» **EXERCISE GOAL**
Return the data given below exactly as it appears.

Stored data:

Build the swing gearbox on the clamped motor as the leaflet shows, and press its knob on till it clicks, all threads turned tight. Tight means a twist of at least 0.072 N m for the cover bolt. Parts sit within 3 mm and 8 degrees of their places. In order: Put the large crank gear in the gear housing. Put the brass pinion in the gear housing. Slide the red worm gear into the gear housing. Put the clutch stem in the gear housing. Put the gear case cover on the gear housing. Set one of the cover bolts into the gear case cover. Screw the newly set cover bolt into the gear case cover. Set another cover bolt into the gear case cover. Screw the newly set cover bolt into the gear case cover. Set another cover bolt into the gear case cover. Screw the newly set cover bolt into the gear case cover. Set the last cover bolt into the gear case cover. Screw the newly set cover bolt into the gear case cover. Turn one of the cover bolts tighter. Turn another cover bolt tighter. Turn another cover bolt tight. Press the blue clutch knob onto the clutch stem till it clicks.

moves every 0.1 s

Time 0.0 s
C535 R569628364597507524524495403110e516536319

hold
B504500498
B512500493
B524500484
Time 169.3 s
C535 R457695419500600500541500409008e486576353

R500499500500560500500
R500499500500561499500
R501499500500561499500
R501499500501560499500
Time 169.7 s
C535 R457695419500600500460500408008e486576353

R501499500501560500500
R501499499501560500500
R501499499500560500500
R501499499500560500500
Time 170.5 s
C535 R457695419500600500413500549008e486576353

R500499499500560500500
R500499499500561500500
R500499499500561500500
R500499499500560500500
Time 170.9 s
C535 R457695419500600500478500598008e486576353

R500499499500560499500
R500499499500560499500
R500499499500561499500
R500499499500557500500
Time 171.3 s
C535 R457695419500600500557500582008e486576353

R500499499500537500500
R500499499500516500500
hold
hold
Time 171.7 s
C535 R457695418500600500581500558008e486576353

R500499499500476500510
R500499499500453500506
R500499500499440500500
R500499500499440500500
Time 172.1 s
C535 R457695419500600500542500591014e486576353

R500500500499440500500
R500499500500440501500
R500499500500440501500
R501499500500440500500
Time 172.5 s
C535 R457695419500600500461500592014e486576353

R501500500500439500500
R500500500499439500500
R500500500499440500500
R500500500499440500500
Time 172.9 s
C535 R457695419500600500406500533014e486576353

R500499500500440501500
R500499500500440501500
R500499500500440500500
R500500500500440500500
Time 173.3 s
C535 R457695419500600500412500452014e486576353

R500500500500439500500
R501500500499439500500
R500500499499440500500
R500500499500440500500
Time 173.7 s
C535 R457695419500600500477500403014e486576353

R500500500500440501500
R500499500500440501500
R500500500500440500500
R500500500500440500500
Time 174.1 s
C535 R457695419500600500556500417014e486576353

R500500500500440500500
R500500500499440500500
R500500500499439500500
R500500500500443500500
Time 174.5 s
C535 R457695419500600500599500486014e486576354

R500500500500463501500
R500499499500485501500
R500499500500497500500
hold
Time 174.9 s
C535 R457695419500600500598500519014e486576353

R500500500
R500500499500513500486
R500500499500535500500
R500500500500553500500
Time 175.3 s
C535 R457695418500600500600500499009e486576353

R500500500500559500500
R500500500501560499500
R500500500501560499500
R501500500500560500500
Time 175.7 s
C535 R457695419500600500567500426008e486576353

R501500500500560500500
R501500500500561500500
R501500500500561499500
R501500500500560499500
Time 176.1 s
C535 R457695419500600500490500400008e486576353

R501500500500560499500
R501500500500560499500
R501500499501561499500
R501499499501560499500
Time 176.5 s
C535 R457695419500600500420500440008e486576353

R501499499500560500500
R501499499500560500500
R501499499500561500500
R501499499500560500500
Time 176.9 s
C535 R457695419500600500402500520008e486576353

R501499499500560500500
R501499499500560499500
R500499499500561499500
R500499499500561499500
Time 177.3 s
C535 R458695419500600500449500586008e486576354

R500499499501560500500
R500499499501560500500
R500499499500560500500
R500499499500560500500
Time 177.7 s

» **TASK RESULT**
Build the swing gearbox on the clamped motor as the leaflet shows, and press its knob on till it clicks, all threads turned tight. Tight means a twist of at least 0.072 N m for the cover bolt. Parts sit within 3 mm and 8 degrees of their places. In order: Put the large crank gear in the gear housing. Put the brass pinion in the gear housing. Slide the red worm gear into the gear housing. Put the clutch stem in the gear housing. Put the gear case cover on the gear housing. Set one of the cover bolts into the gear case cover. Screw the newly set cover bolt into the gear case cover. Set another cover bolt into the gear case cover. Screw the newly set cover bolt into the gear case cover. Set another cover bolt into the gear case cover. Screw the newly set cover bolt into the gear case cover. Set the last cover bolt into the gear case cover. Screw the newly set cover bolt into the gear case cover. Turn one of the cover bolts tighter. Turn another cover bolt tighter. Turn another cover bolt tight. Press the blue clutch knob onto the clutch stem till it clicks.

moves every 0.1 s

Time 0.0 s
C535 R569628364597507524524495403110e516536319

hold
B504500498
B512500493
B524500484
Time 169.3 s
C535 R457695419500600500541500409008e486576353

R500499500500560500500
R500499500500561499500
R501499500500561499500
R501499500501560499500
Time 169.7 s
C535 R457695419500600500460500408008e486576353

R501499500501560500500
R501499499501560500500
R501499499500560500500
R501499499500560500500
Time 170.5 s
C535 R457695419500600500413500549008e486576353

R500499499500560500500
R500499499500561500500
R500499499500561500500
R500499499500560500500
Time 170.9 s
C535 R457695419500600500478500598008e486576353

R500499499500560499500
R500499499500560499500
R500499499500561499500
R500499499500557500500
Time 171.3 s
C535 R457695419500600500557500582008e486576353

R500499499500537500500
R500499499500516500500
hold
hold
Time 171.7 s
C535 R457695418500600500581500558008e486576353

R500499499500476500510
R500499499500453500506
R500499500499440500500
R500499500499440500500
Time 172.1 s
C535 R457695419500600500542500591014e486576353

R500500500499440500500
R500499500500440501500
R500499500500440501500
R501499500500440500500
Time 172.5 s
C535 R457695419500600500461500592014e486576353

R501500500500439500500
R500500500499439500500
R500500500499440500500
R500500500499440500500
Time 172.9 s
C535 R457695419500600500406500533014e486576353

R500499500500440501500
R500499500500440501500
R500499500500440500500
R500500500500440500500
Time 173.3 s
C535 R457695419500600500412500452014e486576353

R500500500500439500500
R501500500499439500500
R500500499499440500500
R500500499500440500500
Time 173.7 s
C535 R457695419500600500477500403014e486576353

R500500500500440501500
R500499500500440501500
R500500500500440500500
R500500500500440500500
Time 174.1 s
C535 R457695419500600500556500417014e486576353

R500500500500440500500
R500500500499440500500
R500500500499439500500
R500500500500443500500
Time 174.5 s
C535 R457695419500600500599500486014e486576354

R500500500500463501500
R500499499500485501500
R500499500500497500500
hold
Time 174.9 s
C535 R457695419500600500598500519014e486576353

R500500500
R500500499500513500486
R500500499500535500500
R500500500500553500500
Time 175.3 s
C535 R457695418500600500600500499009e486576353

R500500500500559500500
R500500500501560499500
R500500500501560499500
R501500500500560500500
Time 175.7 s
C535 R457695419500600500567500426008e486576353

R501500500500560500500
R501500500500561500500
R501500500500561499500
R501500500500560499500
Time 176.1 s
C535 R457695419500600500490500400008e486576353

R501500500500560499500
R501500500500560499500
R501500499501561499500
R501499499501560499500
Time 176.5 s
C535 R457695419500600500420500440008e486576353

R501499499500560500500
R501499499500560500500
R501499499500561500500
R501499499500560500500
Time 176.9 s
C535 R457695419500600500402500520008e486576353

R501499499500560500500
R501499499500560499500
R500499499500561499500
R500499499500561499500
Time 177.3 s
C535 R458695419500600500449500586008e486576354

R500499499501560500500
R500499499501560500500
R500499499500560500500
R500499499500560500500
Time 177.7 s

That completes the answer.